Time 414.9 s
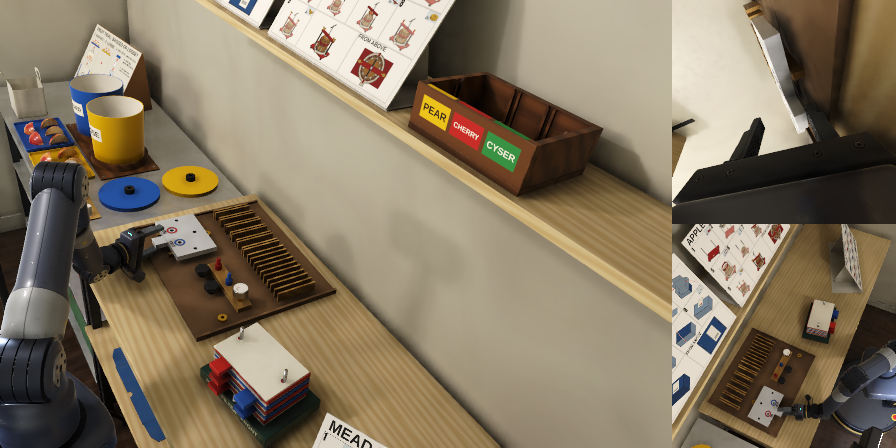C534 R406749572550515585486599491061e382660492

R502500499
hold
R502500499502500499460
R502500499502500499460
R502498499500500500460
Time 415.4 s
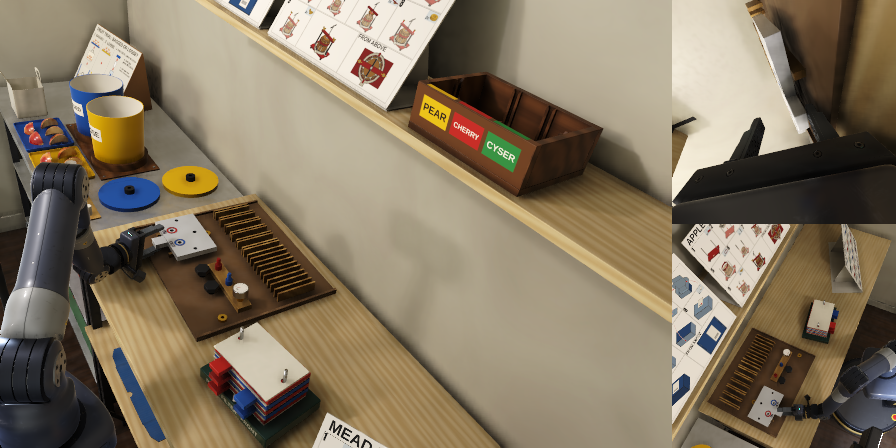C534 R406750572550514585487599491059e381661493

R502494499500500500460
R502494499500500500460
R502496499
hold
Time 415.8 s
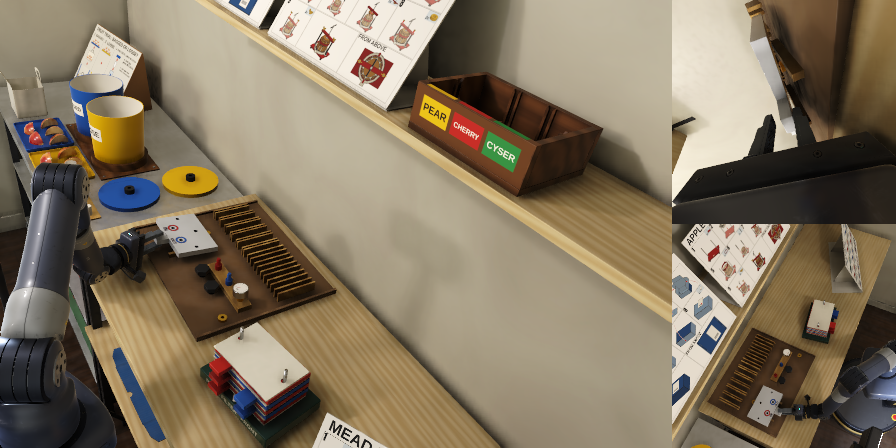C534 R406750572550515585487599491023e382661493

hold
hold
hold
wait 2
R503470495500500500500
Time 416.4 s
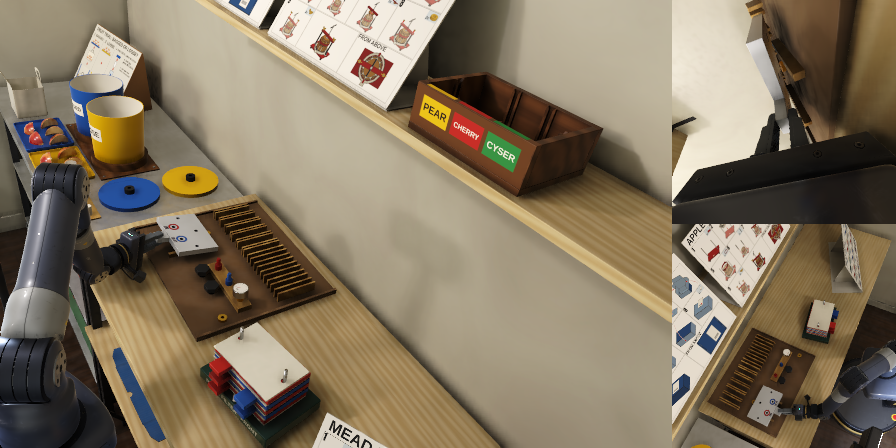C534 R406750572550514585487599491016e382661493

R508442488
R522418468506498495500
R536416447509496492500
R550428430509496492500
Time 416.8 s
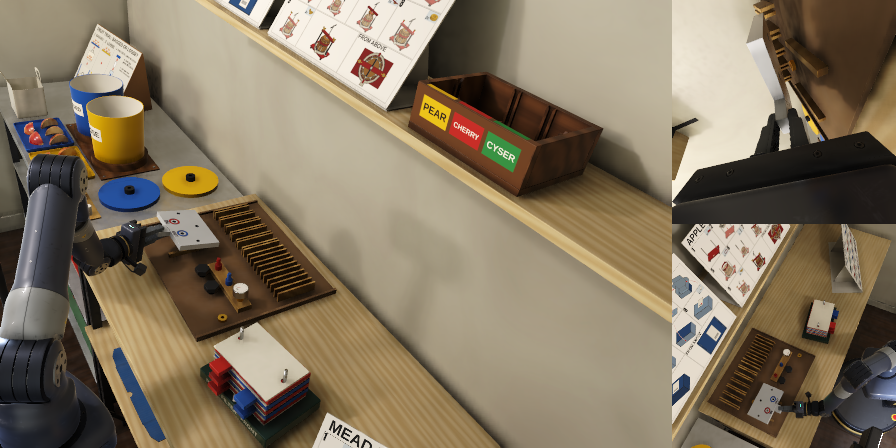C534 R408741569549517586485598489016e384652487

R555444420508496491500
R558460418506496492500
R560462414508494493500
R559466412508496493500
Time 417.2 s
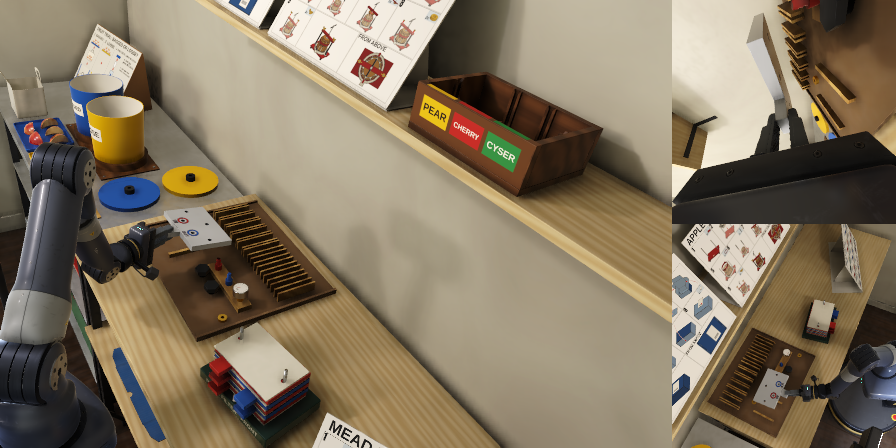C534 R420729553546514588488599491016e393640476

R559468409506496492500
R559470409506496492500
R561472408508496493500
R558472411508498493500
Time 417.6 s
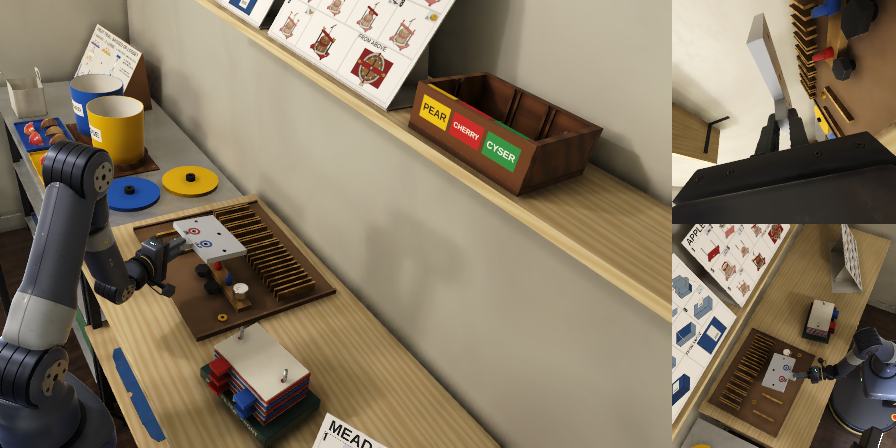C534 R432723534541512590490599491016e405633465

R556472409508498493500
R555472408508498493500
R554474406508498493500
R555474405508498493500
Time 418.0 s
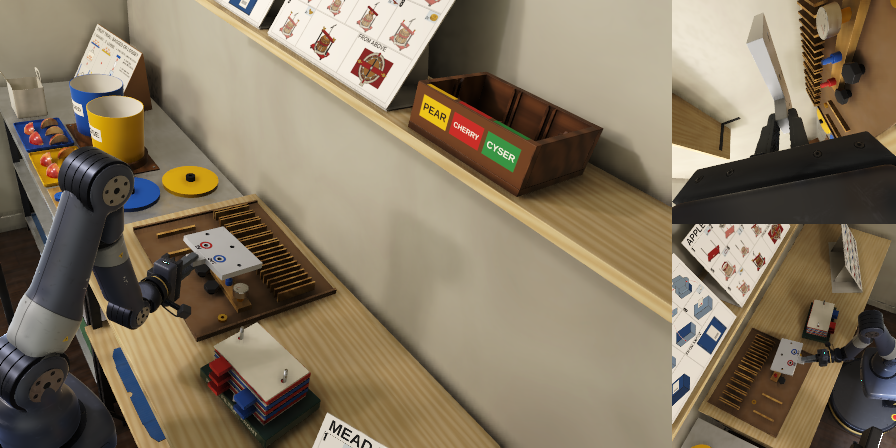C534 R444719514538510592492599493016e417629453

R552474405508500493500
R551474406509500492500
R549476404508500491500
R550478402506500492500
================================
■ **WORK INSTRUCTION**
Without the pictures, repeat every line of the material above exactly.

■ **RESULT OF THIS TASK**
Time 414.9 s
C534 R406749572550515585486599491061e382660492

R502500499
hold
R502500499502500499460
R502500499502500499460
R502498499500500500460
Time 415.4 s
C534 R406750572550514585487599491059e381661493

R502494499500500500460
R502494499500500500460
R502496499
hold
Time 415.8 s
C534 R406750572550515585487599491023e382661493

hold
hold
hold
wait 2
R503470495500500500500
Time 416.4 s
C534 R406750572550514585487599491016e382661493

R508442488
R522418468506498495500
R536416447509496492500
R550428430509496492500
Time 416.8 s
C534 R408741569549517586485598489016e384652487

R555444420508496491500
R558460418506496492500
R560462414508494493500
R559466412508496493500
Time 417.2 s
C534 R420729553546514588488599491016e393640476

R559468409506496492500
R559470409506496492500
R561472408508496493500
R558472411508498493500
Time 417.6 s
C534 R432723534541512590490599491016e405633465

R556472409508498493500
R555472408508498493500
R554474406508498493500
R555474405508498493500
Time 418.0 s
C534 R444719514538510592492599493016e417629453

R552474405508500493500
R551474406509500492500
R549476404508500491500
R550478402506500492500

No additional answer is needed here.